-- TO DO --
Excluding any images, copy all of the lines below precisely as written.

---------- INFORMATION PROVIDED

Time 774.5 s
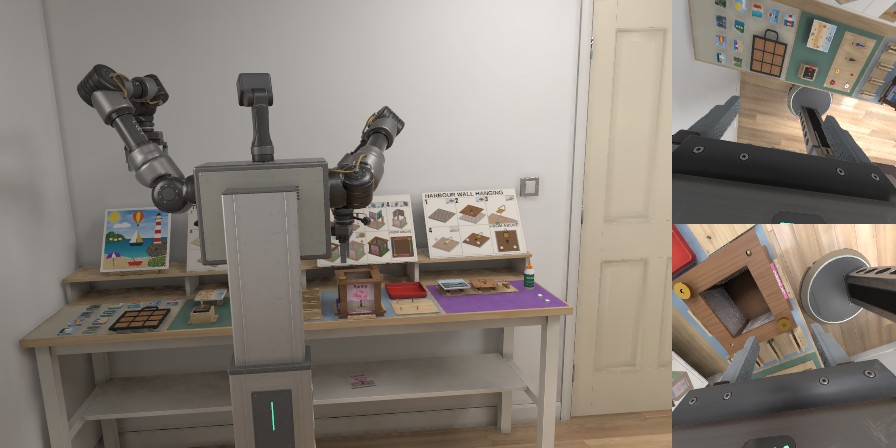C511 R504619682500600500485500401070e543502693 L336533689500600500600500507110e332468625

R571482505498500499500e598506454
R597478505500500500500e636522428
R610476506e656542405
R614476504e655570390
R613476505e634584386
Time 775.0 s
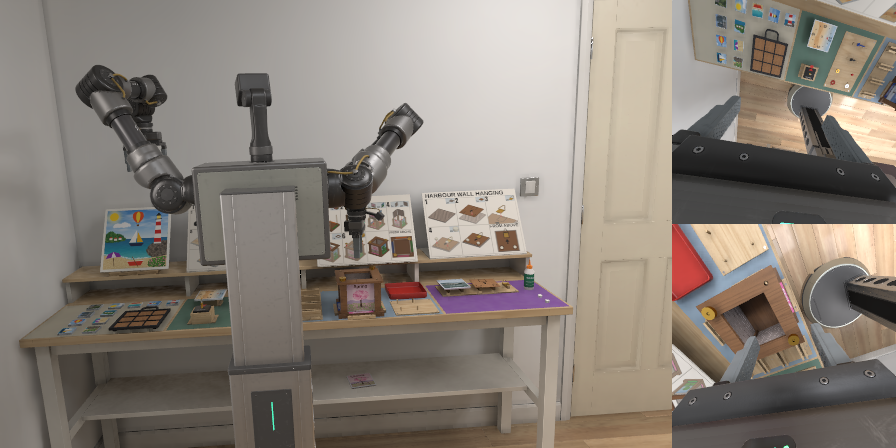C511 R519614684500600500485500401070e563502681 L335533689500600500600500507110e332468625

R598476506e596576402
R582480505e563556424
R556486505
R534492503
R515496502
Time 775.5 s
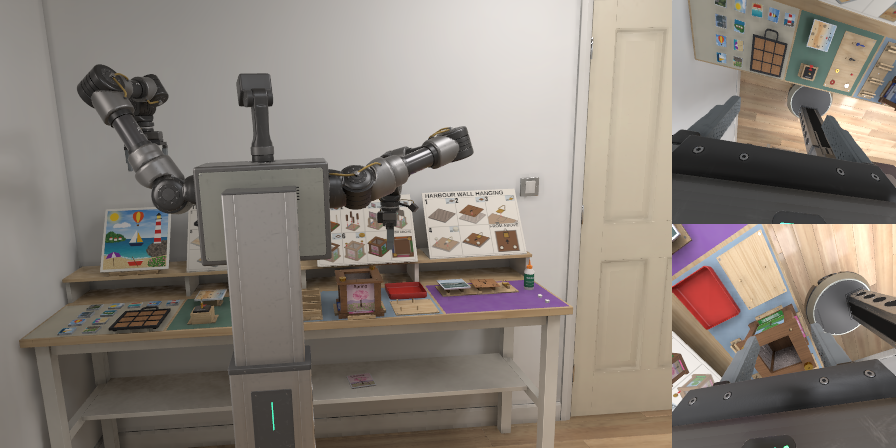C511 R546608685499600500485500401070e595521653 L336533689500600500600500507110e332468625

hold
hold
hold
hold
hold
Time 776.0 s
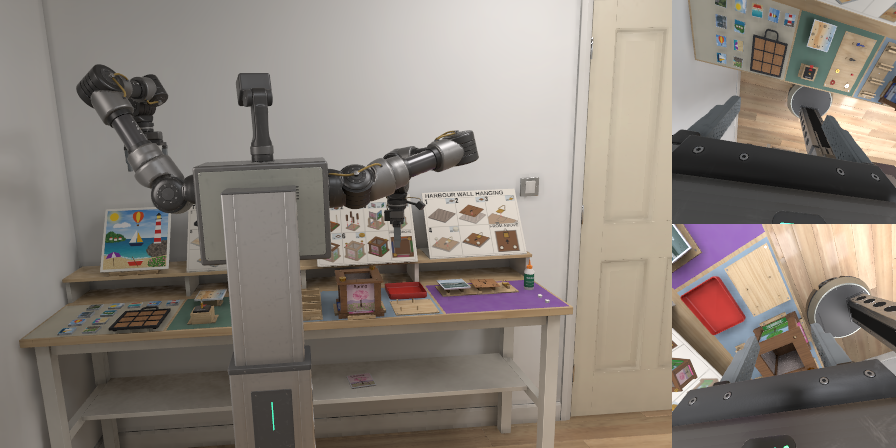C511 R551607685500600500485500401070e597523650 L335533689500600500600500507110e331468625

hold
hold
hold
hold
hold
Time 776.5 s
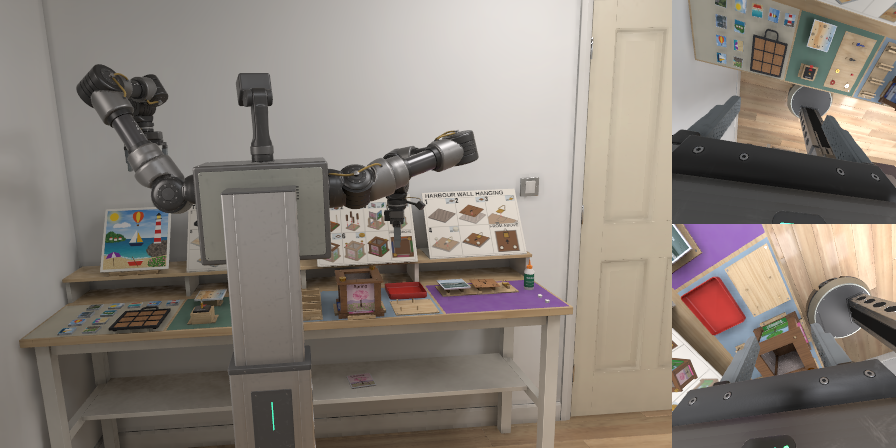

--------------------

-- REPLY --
Time 774.5 s
C511 R504619682500600500485500401070e543502693 L336533689500600500600500507110e332468625

R571482505498500499500e598506454
R597478505500500500500e636522428
R610476506e656542405
R614476504e655570390
R613476505e634584386
Time 775.0 s
C511 R519614684500600500485500401070e563502681 L335533689500600500600500507110e332468625

R598476506e596576402
R582480505e563556424
R556486505
R534492503
R515496502
Time 775.5 s
C511 R546608685499600500485500401070e595521653 L336533689500600500600500507110e332468625

hold
hold
hold
hold
hold
Time 776.0 s
C511 R551607685500600500485500401070e597523650 L335533689500600500600500507110e331468625

hold
hold
hold
hold
hold
Time 776.5 s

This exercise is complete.